A hollow cylinder with a very thin wall and a block are placed at the top of a plane with inclination $\theta ={45}^0$ above the horizontal. The cylinder rolls down the plane without slipping and the block slides down the plane ; it is found that both objects reach the bottom of the plane simultaneously.

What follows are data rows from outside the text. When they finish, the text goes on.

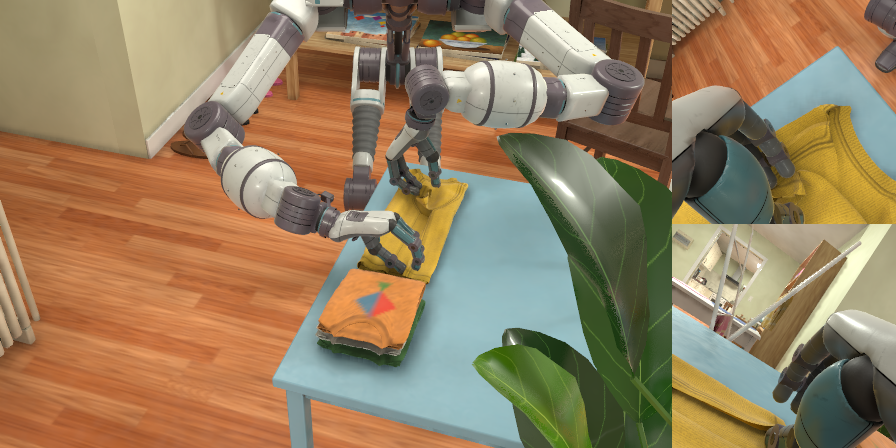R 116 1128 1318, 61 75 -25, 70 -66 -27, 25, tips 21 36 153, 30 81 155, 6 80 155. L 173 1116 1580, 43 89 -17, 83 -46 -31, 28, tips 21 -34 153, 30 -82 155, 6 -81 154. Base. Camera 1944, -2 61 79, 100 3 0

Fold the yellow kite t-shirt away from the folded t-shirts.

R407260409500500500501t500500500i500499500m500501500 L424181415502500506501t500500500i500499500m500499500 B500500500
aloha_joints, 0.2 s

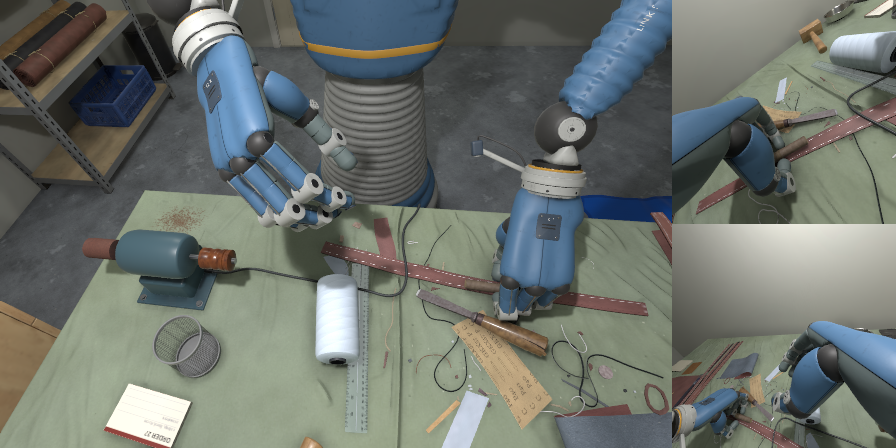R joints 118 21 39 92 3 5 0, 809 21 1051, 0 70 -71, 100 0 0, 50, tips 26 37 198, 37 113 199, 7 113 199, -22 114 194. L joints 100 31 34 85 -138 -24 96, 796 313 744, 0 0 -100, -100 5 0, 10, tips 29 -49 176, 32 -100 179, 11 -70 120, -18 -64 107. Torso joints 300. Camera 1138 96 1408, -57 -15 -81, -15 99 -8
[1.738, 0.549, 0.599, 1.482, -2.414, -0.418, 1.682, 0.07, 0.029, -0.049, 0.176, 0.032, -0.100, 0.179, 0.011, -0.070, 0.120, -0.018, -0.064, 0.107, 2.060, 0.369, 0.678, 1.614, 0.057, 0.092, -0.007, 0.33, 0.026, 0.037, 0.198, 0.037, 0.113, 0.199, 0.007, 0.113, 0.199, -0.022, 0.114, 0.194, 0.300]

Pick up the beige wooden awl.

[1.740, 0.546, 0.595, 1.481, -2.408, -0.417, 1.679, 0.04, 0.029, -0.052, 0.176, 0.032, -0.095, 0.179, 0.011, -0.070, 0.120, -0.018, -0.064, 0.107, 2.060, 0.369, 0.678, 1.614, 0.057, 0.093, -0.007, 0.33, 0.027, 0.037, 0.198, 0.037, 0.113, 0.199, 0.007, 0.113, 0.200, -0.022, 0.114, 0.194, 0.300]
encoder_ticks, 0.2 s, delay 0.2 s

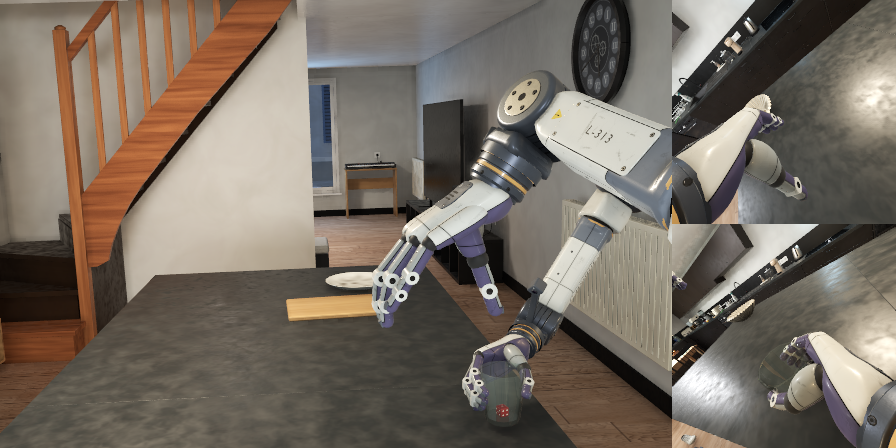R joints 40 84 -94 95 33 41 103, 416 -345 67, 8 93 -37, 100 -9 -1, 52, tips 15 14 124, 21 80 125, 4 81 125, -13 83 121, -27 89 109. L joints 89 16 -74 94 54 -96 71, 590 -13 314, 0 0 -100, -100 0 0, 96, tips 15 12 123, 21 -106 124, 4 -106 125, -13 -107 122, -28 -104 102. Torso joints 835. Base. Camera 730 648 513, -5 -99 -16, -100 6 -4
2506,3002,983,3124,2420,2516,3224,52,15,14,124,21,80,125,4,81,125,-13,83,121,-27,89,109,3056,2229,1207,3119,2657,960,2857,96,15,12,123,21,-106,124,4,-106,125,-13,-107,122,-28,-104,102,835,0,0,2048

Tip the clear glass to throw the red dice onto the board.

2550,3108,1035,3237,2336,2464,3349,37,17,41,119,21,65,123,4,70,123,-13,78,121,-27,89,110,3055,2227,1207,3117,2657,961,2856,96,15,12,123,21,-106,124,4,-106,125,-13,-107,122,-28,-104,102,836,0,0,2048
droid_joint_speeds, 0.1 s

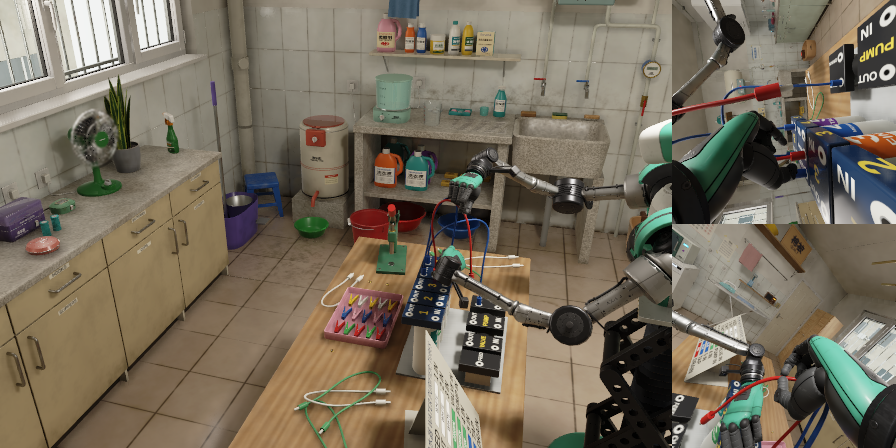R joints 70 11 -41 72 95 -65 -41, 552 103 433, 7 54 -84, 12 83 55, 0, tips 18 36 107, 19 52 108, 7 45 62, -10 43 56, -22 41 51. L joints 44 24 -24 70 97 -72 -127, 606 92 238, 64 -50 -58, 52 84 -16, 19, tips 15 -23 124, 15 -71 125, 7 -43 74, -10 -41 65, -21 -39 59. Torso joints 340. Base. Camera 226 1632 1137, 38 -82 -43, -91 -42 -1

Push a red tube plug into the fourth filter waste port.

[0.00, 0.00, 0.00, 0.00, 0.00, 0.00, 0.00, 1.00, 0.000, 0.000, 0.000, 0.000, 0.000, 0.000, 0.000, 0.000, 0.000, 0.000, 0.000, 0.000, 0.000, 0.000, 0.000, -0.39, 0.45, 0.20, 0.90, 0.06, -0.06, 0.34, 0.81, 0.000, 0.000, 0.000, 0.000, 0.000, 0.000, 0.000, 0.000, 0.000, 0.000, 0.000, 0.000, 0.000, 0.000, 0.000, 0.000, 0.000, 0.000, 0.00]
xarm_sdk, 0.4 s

If the coefficient of kinetic friction between the block and the plane is $\mu$, find the value of 18$\mu$

Answer 1

$mgsin\theta -f=ma=m(gsin\theta -\mu gcos\theta )$

$fR=m{R}^2\alpha$

$=>f=ma$

Acceleration of the cylinder:

$a_{cylinder}=\frac{g\sin \theta }{1+\frac{I}{m{R}^2}}=\frac{g\sin \theta }{1+\frac{m{R}^2}{m{R}^2}}=\frac{g\sin \theta }{2}$

$a_{block}=g\sin \theta -\mu g\cos \theta$

Given,

$a_{cylinder}=a_{block}$

$\Rightarrow \frac{g\sin \theta }{2}=g(\sin \theta -\mu \cos \theta )$

$sin\theta =cos\theta$ since $\theta ={45}^{\circ }$

$\Rightarrow \frac{1}{2}=1-\mu$ since $sin\theta =cos\theta$ due to $\theta ={45}^{\circ }$

$\Rightarrow \mu =1-\frac{1}{2}=\frac{1}{2}$

$\Rightarrow 18\mu =18\times \frac{1}{2}=9$